Звонок прозвенел как будто бы раньше времени. Алексей виновато развёл руками:

– Ну вот… не успел. С другой стороны, про отравляющие вещества вам и так всё известно – тараканов же травите? – а про Африку кто вам расскажет? Да и наверстаем мы эти газы, не велика премудрость… Всё, дамы. Не смею задерживать, поздно уже.

– Спасибо, – прошелестела сидящая за первой партой совершеннейшая девочка с косичками. Глаза у неё были угорелые. – Как интересно…

– И ещё, девушки. Грязнова Александра Горчаковна есть среди вас?

– Да, я… – Санечка подняла руку.

– Задержитесь на секунду, если не трудно. Всё, всё, по домам. Урок окончен.

Группа нехотя, словно выдираясь из дивного сна, стала собираться. Девицы видели перед собой неистово зелёные весенние саванны, распластанные вершины баобабов, медленно вздрагивающие в беге золотистые шеи жирафов, пронзительные крики по ночам…

Алексей отошёл к окну, ожидая, когда класс освободится. За окном у серых сугробов – неимоверно снежная выдалась эта зима – топтались двое парней.

– Да, Алексей Данилович? – подошла Санечка.

– Александра Горчаковна, я правильно прочитал ваше имя? – спросил Алексей.

– Правильно, – сказала Санечка.

– Извините, а откуда вы родом?

– Из Салтыковки. Это Озёрский район, триста километров отсюда.

– Я знаю. Вашу маму не Еванфией Тихоновной зовут?

– Да… Откуда вы?..

– Тесен мир… Получается, Александра, что я – ваш сколько-то-юродный брат. Ваш папа был двоюродным братом моей тетушки Валентины, которая меня вырастила. Имя у него редкое: Горчак Гурьевич, – вот и запомнилось. Он ведь умер… давно?

Санечка смотрела на Алексея, часто моргая. Лицо её не выражало ничего.

– Или я ошибся? – забеспокоился Алексей. – Не должно: Салтыковка одна, да и маленькая она…

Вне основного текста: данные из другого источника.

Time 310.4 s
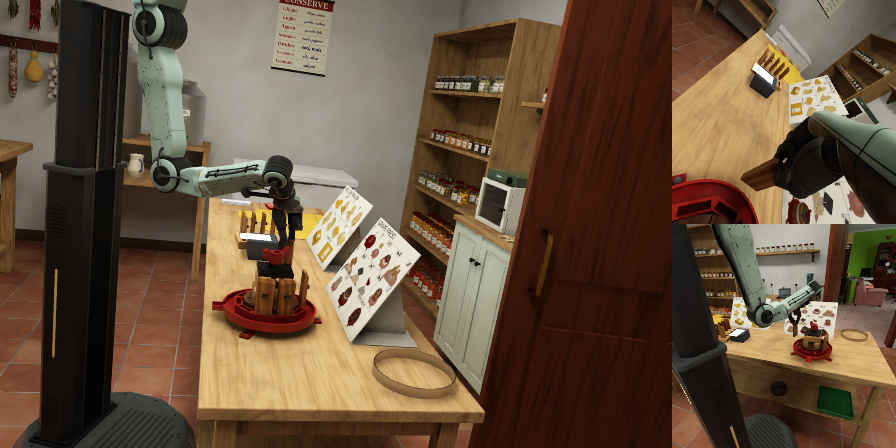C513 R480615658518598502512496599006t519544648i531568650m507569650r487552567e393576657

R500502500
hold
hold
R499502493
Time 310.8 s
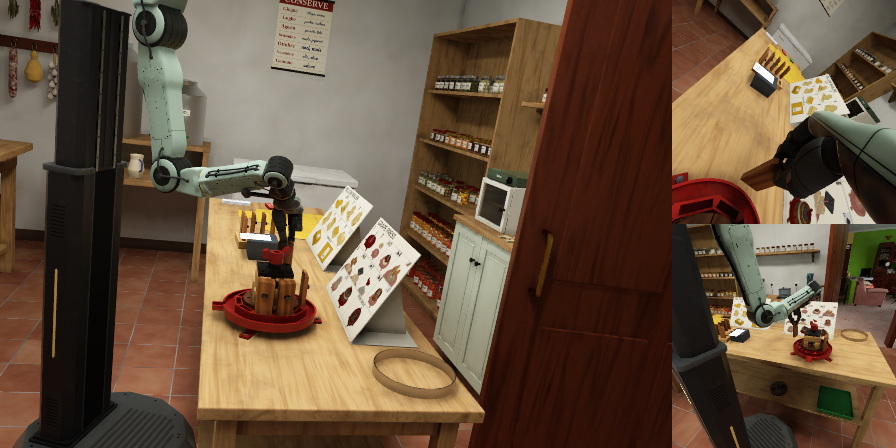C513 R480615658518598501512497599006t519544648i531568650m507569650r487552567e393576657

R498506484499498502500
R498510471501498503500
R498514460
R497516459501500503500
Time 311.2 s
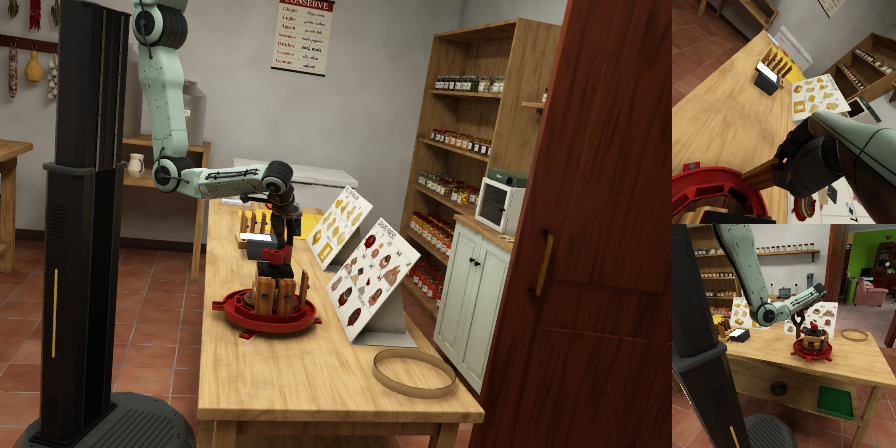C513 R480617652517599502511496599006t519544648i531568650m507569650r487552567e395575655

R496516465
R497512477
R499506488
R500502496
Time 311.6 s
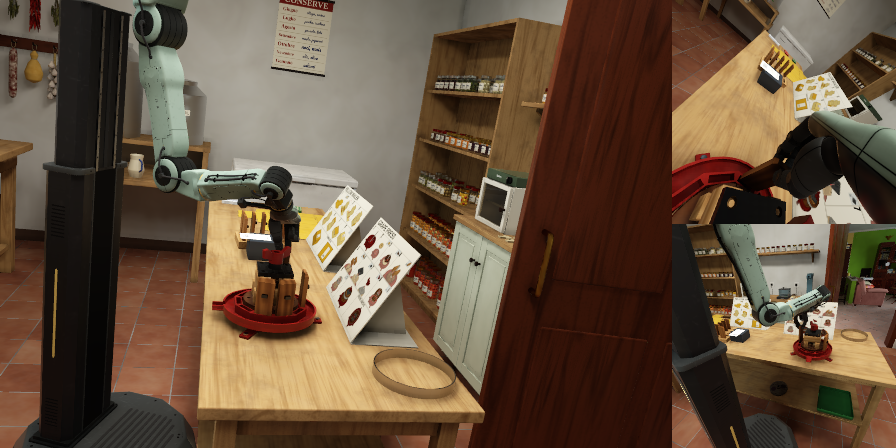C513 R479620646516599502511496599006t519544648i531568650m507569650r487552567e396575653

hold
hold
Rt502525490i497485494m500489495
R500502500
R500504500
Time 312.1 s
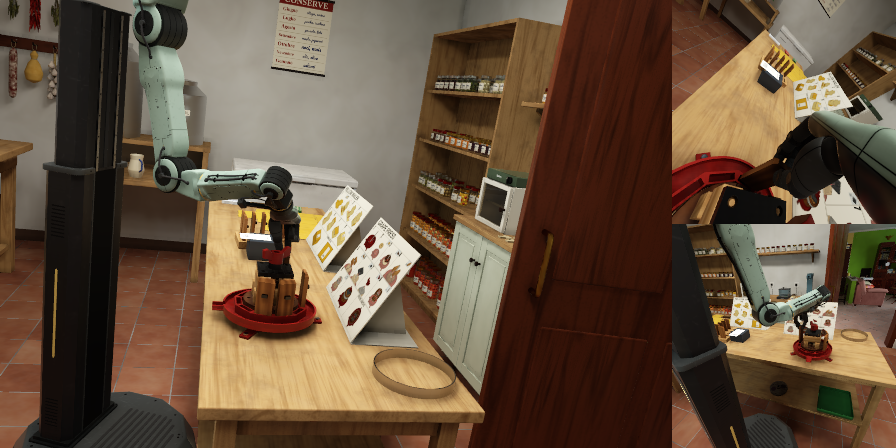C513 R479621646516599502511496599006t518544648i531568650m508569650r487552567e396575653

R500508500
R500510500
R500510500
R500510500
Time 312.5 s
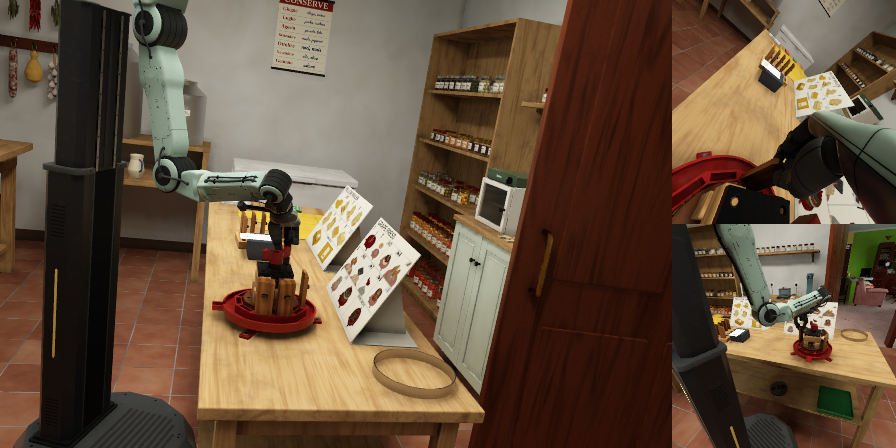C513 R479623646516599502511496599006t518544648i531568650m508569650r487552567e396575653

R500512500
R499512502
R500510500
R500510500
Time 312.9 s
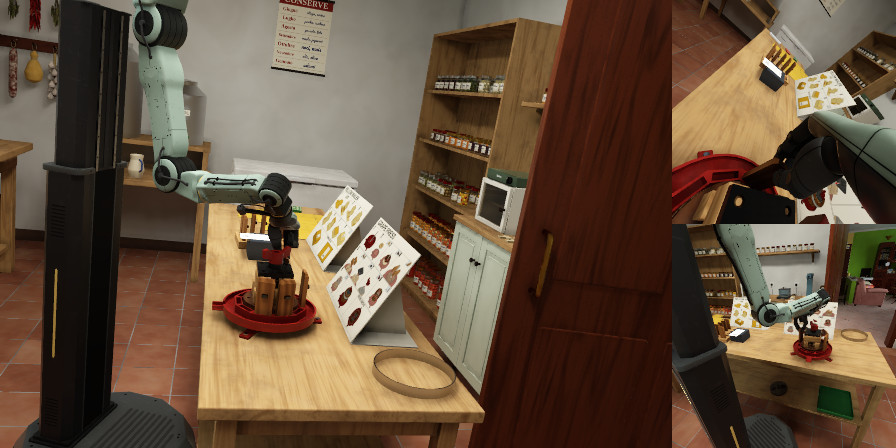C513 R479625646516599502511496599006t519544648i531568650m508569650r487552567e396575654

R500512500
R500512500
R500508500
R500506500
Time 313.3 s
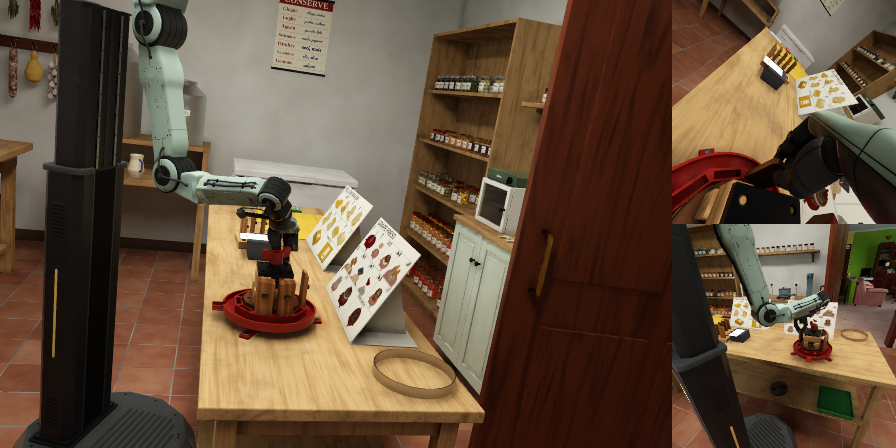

– Мама тоже умерла, – с трудом сказала Санечка. – Полгода прошло.

– Боже, – сказал Алексей.

– Вот. И дом сгорел… Всё сгорело…

– Постой, сестрёнка, – нахмурился Алексей. – Как же ты живёшь?

– Да вот – живу. Был пай… за землю… ну, там ещё… Понемножку хватает…

– Понемножку – это как?

– Мало, если честно, – Санечка изобразила короткую улыбку. – Я тут подрабатывала ещё…

– Всё, – твёрдо сказал Алексей. – Не о том говорим. Этой проблемы у тебя больше не будет, забудь. Ах, как хорошо, что я тебя нашёл!

Шум это приятное происшествие наделало изрядный. Всё было как в лучших мексиканских сериалах. И только Санечка, про которую девчонки думали, что это она просто пришибленная внезапным счастьем, а потому такая совсем невесёлая, думала о другом.

В том её необычном сне – да, у неё был брат. Но тот брат её был совсем другой человек, не Алексей. Но и Алексей присутствовал тогда на свадьбе. Он стоял за её правым плечом.